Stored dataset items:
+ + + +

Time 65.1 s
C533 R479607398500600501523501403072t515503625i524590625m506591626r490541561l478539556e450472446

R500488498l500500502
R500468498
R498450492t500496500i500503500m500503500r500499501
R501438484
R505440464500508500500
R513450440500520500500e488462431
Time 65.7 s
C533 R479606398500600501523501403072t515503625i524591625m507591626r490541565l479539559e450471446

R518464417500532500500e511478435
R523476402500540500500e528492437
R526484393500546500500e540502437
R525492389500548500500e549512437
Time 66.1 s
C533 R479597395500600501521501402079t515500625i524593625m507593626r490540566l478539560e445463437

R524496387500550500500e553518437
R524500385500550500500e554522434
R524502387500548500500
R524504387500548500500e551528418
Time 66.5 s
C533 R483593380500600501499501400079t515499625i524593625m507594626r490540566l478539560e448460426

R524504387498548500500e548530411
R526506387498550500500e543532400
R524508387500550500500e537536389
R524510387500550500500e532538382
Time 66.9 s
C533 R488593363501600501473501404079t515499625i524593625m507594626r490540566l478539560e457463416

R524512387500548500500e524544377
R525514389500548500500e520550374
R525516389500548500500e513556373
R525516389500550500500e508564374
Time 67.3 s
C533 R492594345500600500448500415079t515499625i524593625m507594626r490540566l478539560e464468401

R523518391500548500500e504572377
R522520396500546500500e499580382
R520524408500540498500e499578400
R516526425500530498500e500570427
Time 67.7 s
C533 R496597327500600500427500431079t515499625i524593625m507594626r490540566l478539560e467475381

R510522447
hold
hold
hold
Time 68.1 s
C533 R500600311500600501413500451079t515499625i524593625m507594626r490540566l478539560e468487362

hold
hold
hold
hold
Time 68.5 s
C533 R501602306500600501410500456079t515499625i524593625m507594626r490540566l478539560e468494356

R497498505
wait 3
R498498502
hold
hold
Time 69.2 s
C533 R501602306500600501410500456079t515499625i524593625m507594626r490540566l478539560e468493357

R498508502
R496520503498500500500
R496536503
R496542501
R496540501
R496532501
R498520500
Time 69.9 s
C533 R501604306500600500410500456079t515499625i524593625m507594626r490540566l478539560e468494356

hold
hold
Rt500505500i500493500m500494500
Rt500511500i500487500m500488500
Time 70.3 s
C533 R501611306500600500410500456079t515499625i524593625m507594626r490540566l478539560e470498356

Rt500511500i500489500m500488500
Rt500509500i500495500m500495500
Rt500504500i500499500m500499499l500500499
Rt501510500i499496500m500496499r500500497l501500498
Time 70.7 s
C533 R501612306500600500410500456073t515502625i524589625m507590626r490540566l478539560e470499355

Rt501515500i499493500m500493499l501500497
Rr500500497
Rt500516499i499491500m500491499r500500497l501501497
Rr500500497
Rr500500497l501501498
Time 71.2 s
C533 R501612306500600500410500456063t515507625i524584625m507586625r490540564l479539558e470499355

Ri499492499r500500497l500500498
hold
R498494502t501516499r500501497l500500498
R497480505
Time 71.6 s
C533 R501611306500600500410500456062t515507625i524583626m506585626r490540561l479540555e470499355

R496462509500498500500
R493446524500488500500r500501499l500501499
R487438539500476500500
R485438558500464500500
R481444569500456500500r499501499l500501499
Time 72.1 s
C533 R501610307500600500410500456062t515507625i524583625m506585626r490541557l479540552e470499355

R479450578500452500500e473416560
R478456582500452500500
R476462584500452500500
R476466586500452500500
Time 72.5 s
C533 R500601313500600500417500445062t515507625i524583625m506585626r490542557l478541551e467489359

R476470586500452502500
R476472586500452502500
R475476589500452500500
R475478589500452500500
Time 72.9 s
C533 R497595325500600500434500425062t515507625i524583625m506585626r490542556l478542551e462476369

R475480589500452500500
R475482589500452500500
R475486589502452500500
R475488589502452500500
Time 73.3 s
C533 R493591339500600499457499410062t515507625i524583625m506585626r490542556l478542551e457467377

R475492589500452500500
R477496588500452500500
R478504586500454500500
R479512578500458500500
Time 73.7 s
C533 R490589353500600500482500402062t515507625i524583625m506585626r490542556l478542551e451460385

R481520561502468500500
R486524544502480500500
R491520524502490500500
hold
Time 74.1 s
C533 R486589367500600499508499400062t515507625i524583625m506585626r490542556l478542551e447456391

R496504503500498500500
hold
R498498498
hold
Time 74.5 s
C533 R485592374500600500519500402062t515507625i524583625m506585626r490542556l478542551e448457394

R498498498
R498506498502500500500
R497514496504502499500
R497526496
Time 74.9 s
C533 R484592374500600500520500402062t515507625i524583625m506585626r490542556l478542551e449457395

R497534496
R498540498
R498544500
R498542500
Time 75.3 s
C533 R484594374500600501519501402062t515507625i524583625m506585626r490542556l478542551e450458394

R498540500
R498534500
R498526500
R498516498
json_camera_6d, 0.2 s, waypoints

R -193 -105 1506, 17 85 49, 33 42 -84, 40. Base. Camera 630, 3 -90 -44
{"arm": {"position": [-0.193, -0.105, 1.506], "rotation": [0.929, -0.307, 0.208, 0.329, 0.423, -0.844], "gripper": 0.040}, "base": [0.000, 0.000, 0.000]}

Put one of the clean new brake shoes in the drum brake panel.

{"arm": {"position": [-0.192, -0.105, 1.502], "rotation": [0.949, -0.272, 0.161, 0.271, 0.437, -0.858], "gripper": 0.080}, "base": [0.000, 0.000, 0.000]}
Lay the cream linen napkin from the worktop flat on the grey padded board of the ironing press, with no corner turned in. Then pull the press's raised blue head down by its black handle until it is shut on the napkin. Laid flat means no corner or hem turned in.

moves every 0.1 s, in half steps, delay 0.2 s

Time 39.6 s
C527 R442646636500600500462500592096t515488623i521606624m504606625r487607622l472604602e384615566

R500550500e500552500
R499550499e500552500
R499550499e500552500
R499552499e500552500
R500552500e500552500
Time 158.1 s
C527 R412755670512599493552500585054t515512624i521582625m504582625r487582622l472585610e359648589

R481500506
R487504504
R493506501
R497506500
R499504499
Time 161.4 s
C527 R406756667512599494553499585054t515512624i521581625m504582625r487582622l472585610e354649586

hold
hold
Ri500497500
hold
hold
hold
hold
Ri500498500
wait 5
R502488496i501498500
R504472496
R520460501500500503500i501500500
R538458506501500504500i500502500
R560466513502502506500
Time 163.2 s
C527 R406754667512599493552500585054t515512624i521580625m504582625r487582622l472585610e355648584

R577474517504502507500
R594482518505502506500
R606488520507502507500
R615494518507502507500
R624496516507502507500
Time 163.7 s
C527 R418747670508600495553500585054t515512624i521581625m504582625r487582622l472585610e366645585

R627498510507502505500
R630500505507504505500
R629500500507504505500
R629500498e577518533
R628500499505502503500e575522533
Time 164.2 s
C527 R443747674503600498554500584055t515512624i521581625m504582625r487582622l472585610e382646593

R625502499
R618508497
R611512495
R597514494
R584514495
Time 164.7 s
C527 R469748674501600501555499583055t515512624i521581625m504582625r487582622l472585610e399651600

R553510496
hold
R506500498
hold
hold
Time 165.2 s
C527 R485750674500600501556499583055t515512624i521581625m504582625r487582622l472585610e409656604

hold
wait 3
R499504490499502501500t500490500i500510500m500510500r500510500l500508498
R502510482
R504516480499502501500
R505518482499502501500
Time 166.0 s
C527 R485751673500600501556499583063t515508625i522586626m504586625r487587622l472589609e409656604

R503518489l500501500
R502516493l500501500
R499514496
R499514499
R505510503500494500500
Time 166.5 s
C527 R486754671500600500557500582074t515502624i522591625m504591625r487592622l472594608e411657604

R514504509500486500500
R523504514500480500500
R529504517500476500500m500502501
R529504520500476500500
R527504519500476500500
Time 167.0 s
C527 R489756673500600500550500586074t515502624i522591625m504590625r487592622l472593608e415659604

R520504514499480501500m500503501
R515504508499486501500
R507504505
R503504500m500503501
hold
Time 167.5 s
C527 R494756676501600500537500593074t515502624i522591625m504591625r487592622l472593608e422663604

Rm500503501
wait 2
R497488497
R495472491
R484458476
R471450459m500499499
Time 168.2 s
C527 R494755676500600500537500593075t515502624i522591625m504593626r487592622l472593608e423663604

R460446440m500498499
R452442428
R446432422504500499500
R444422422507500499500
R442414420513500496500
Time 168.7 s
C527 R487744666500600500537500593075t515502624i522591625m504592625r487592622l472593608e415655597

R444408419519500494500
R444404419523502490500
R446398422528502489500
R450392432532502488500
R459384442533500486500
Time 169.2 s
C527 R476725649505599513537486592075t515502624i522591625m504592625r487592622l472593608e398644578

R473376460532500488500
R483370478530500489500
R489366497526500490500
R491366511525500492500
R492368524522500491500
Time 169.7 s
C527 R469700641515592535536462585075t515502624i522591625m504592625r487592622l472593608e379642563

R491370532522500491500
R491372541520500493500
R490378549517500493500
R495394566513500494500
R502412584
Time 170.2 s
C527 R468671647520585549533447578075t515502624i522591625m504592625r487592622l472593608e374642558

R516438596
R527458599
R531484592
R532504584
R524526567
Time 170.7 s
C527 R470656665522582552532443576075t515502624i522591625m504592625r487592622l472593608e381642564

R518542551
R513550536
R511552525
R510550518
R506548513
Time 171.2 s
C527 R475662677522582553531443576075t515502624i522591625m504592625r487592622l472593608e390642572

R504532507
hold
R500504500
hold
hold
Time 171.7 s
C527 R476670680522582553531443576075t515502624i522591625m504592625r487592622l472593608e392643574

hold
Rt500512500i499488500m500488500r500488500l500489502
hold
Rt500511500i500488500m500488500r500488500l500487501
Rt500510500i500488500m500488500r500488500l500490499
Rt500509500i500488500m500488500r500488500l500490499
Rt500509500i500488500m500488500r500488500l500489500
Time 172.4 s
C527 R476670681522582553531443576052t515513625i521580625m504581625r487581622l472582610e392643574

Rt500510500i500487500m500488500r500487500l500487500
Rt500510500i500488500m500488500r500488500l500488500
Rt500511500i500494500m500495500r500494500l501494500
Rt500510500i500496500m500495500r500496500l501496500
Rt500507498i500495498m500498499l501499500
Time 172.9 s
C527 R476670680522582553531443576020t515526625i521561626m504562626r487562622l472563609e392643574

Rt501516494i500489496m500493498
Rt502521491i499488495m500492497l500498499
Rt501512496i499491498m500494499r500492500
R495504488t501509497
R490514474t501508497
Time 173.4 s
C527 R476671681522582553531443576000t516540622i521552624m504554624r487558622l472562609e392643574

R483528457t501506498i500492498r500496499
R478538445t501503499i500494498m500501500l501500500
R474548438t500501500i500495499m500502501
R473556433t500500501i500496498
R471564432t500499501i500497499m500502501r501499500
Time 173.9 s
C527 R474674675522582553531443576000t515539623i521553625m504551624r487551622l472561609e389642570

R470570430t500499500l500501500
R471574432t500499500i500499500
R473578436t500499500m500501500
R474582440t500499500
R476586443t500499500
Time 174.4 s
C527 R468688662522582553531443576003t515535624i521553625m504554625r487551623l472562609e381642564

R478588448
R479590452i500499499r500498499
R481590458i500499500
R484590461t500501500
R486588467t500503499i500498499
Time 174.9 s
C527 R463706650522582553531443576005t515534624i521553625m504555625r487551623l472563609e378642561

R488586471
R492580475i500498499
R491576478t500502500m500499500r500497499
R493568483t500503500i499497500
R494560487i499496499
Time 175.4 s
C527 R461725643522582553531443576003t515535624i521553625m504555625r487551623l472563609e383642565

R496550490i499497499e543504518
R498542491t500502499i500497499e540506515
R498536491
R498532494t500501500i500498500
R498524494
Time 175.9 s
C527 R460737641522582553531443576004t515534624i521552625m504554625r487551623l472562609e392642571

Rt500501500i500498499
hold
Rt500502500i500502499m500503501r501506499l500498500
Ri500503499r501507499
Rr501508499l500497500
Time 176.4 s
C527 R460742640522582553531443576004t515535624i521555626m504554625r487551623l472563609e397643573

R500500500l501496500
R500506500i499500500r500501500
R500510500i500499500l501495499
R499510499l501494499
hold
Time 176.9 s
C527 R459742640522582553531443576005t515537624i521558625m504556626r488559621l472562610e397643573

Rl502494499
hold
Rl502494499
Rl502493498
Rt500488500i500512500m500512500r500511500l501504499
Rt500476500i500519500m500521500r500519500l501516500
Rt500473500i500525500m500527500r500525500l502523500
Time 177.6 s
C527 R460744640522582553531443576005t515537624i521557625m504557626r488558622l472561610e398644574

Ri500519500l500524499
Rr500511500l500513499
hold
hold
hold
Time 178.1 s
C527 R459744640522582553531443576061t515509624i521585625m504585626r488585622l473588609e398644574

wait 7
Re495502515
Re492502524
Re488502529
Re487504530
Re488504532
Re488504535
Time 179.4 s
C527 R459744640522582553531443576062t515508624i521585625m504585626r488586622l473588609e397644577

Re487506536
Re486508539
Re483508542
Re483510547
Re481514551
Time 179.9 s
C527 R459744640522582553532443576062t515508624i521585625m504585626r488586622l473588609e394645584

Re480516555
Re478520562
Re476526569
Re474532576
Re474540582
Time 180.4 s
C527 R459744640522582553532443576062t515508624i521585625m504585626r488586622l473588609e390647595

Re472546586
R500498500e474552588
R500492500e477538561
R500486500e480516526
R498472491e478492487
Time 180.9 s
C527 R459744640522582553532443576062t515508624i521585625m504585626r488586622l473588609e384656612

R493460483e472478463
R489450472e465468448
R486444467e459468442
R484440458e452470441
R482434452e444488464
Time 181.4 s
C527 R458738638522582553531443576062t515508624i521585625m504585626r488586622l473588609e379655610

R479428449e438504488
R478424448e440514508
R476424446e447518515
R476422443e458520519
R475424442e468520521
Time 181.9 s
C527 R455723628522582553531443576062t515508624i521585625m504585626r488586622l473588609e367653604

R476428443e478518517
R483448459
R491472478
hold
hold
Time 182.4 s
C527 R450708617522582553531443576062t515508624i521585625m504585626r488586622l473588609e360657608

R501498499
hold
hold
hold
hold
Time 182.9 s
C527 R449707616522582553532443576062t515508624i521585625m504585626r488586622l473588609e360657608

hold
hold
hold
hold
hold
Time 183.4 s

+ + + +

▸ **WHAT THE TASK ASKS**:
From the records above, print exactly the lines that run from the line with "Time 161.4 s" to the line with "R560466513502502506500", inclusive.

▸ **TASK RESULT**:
Time 161.4 s
C527 R406756667512599494553499585054t515512624i521581625m504582625r487582622l472585610e354649586

hold
hold
Ri500497500
hold
hold
hold
hold
Ri500498500
wait 5
R502488496i501498500
R504472496
R520460501500500503500i501500500
R538458506501500504500i500502500
R560466513502502506500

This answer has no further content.